Conformational changes in biomolecules often take place on longer timescales than are easily accessible with unbiased molecular dynamics simulations, necessitating the use of enhanced sampling techniques, such as adaptive umbrella sampling. In this technique, the conformational free energy is calculated in terms of a designated set of reaction coordinates. At the same time, estimates of this free energy are subtracted from the potential energy in order to remove free energy barriers and cause conformational changes to take place more rapidly. This dissertation presents applications of adaptive umbrella sampling to a variety of biomolecular systems. The first study investigated the effects of glycosylation in GalNAc2-MM1, an analog of glycosylated macrophage activating factor. It was found that glycosylation destabilizes the protein by increasing the solvent exposure of hydrophobic residues.
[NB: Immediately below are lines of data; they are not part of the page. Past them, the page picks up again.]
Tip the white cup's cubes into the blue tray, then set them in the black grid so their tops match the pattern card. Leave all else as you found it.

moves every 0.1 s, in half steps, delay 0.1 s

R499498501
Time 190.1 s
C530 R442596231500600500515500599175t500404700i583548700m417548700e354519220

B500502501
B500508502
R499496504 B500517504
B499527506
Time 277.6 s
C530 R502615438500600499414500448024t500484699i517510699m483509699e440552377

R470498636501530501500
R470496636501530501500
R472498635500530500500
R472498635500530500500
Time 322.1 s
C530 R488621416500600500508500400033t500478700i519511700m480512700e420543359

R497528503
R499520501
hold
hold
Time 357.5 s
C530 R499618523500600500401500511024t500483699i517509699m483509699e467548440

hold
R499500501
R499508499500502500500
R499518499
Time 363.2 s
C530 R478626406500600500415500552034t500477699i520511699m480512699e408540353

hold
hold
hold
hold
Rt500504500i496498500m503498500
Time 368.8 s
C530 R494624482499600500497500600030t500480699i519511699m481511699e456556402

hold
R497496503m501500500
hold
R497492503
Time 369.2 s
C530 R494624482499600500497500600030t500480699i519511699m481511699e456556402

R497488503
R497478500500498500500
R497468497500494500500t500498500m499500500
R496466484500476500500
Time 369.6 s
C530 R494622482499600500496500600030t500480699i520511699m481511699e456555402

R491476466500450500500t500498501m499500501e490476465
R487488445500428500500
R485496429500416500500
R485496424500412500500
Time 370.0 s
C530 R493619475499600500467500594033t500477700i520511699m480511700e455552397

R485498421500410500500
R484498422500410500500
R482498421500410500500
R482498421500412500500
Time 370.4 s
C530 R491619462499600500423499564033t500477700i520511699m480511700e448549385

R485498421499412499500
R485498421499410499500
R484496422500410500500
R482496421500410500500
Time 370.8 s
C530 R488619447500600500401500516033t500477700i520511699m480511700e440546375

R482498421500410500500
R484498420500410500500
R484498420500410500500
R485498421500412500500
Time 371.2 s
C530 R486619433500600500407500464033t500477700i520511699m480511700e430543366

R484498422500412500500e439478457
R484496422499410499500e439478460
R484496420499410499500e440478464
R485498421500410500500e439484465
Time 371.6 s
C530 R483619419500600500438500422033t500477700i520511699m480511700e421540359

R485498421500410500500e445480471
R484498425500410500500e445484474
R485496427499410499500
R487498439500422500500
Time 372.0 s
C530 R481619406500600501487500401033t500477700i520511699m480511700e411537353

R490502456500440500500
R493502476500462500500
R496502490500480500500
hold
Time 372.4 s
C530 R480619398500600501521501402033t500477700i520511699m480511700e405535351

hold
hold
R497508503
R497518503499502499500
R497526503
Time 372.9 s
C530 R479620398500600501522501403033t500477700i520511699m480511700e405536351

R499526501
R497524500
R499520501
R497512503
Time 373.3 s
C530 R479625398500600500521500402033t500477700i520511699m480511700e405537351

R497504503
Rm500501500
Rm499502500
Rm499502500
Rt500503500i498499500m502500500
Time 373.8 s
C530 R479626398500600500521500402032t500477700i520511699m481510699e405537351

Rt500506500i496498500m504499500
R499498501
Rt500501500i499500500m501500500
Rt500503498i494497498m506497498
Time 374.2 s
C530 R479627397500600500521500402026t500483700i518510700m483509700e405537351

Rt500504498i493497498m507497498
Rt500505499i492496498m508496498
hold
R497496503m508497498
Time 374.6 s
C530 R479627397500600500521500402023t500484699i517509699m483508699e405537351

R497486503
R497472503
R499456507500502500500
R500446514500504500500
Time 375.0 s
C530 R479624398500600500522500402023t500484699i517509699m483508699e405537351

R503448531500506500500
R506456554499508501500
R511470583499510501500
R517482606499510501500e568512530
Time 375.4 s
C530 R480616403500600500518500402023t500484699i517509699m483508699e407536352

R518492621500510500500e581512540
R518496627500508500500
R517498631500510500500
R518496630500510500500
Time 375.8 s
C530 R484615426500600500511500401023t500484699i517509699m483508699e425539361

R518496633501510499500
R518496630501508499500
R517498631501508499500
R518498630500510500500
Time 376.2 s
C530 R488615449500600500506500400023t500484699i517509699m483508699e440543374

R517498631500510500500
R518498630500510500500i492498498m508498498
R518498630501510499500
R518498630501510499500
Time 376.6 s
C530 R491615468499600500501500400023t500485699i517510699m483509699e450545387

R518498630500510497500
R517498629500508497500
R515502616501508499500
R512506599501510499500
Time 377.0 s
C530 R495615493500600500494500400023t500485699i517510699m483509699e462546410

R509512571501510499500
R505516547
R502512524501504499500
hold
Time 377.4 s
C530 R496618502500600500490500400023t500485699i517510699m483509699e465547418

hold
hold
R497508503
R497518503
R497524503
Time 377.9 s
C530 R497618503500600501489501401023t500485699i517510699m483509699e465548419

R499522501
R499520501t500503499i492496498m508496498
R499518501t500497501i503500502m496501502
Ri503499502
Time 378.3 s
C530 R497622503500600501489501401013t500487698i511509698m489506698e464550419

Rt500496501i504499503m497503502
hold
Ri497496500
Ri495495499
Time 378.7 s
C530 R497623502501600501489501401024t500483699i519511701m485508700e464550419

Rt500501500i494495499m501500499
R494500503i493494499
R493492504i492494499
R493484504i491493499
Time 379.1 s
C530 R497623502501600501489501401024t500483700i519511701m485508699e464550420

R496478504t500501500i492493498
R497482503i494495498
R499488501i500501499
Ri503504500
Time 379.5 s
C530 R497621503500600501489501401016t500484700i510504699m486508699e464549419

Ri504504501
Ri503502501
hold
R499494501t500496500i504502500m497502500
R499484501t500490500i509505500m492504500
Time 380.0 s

The second study examined the role of bound calcium ions in promoting the isomerization of a cis peptide bond in the collagen-binding domain of Clostridium histolyticum collagenase. This study determined that the bound calcium ions reduced the barrier to the isomerization of this peptide bond as well as stabilizing the cis conformation thermodynamically, and identified some of the reasons for this. The third study represents the application of GAMUS (Gaussian mixture adaptive umbrella sampling) to on the conformational dynamics of the fluorescent dye Cy3 attached to the 5' end of DNA, and made predictions concerning the affinity of Cy3 for different base pairs, which were subsequently verified experimentally. Finally, the adaptive umbrella sampling method is extended to make use of the roll angle between adjacent base pairs as a reaction coordinate in order to examine the bending both of free DNA and of DNA bound to the archaeal protein Sac7d. It is found that when DNA bends significantly, cations from the surrounding solution congregate on the concave side, which increases the flexibility of the DNA by screening the repulsion between phosphate backbones. The flexibility of DNA on short length scales is compared to the worm-like chain model, and the contribution of cooperativity in DNA bending to protein-DNA binding is assessed.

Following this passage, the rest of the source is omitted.